And what was yours truly up to? Well. I will tell you. I got assigned one of the ones everyone wants- tonic-clonic seizure, in the deep end, lots of convulsing. I asked the examiner at first if she wanted convulsions- some seizures (at least the ones that happened at the pool where I used to work, and no, I was never on at the time) involve the person just freezing in place, unable to move. Yes, said the examiner. I want you to convulse not only in the water but on the side and on the deck. Fun fun fun! *breaks for other evil laugh* >8-)
I swear, if directors of plays involving injured people coulda seen me out there today, I'd have been cast in a heartbeat. If they didn't think I was on my way to the hospital.
PS- yeah, we all passed. 8-D

Friday, August 12, 2005

It's Almost Recess!

Well, kiddos...
This do be my last blog entry, at least for a couple of weeks as I'm back at home. They may resume on a semi regular basis after that, though at the moment I don't know.
In the meantime I just wanted to thank each and every one of you for listening to my random ramblings and for posting insightfully and cheerily for me to read too.
Hmm...shall we write one more humourous (or humerus, for you biologists) essay for the folksies before we goes, Precious?
Oh, yes, we shall.
On what, Precious?
We doesn't know. Mustn't ask us. Filthy hobbitses.
We aren't hobbitses.
Ohhhhhhhh...
Oops. Multiple personalities kickin' in again. I shall return with something hopefully halfway amusing later. I suspect the packing will all too easily go to my brain.

Thursday, July 14, 2005

'Tis a wonder, by your leave, she will be tamed so.

In the randomness department:

Whenever I'm stuck in traffic, I can't help but wonder, 'Where did the creator of The Jetsons go, and why hasn't he done something about this?'
~ Jimmy Fallon

Hehehe. So true.

Well...I promised an entry about our dear Shakespearean nonsense. Apparently it was very good nonsense since we got reviewed in a local arts reviewing paper, and they called it "Shakespeare's funniest play ever in the hands of this extroverted bunch" or something like that.
Had us grinning.
Our wonderful director created such great blocking- physical comedy got a huge proportion of the laughs; picture Lucentio as Cambio giving Baptista a bear hug when the two first meet (that was closing night, the other times he just shook his hand like a madman, but still).
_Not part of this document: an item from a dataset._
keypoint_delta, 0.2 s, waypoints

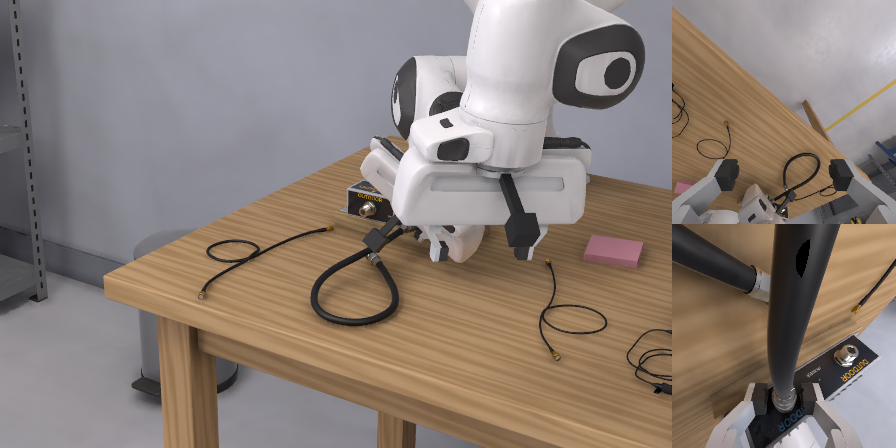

Grumio was magnificent and consistently stole the show with his utter craziness.
His conversation with Curtis in Act 4 Scene 1 was brilliant- he begins "crying" quite hard as he describes his journey home, losing it entirely as he declares that he "lost his crupper" and falling upon Curtis' neck and wailing.
After about 10 seconds, he turns to the audience, stage whispers "I'm fine" and then goes back to his loud sobbing on Curtis' shoulders.
Closing night we had Hortensio declare his identity by stating "I am Hortensio Travolta" and causing the chorus to quietly lose our composure. Basically, it was utter mayhem, but very controlled mayhem. We had a lot of fun, I must say; I am dreadfully sorry it's over.
The laughs just built up and up and up with every performance; our final night we had about 105 people in attendance! (That was our biggest crowd.) And they laughed far more than any other crowd, even getting the Shakespearean wit that all the other audiences just didn't pick up on. It was wonderful, it was hilarious, it was...over.
And now I am left here behind, trying to catch up on everything I've procrastinated on. Including writing. Well, there you have it. If you don't know the play I apologise; this entry probably didn't make a lick of sense.
At the end of this week my job ends and then I have a few weeks at home before school starts again. This may mean the end of my blogging for awhile; I can't honestly say. But I do promise that if it is to be the end I will return and post at least once more to let y'all know.
Cheers!

Sunday, July 10, 2005

The Cosmic Conclusion

Having just finished That Hideous Strength, I am overwhelmed.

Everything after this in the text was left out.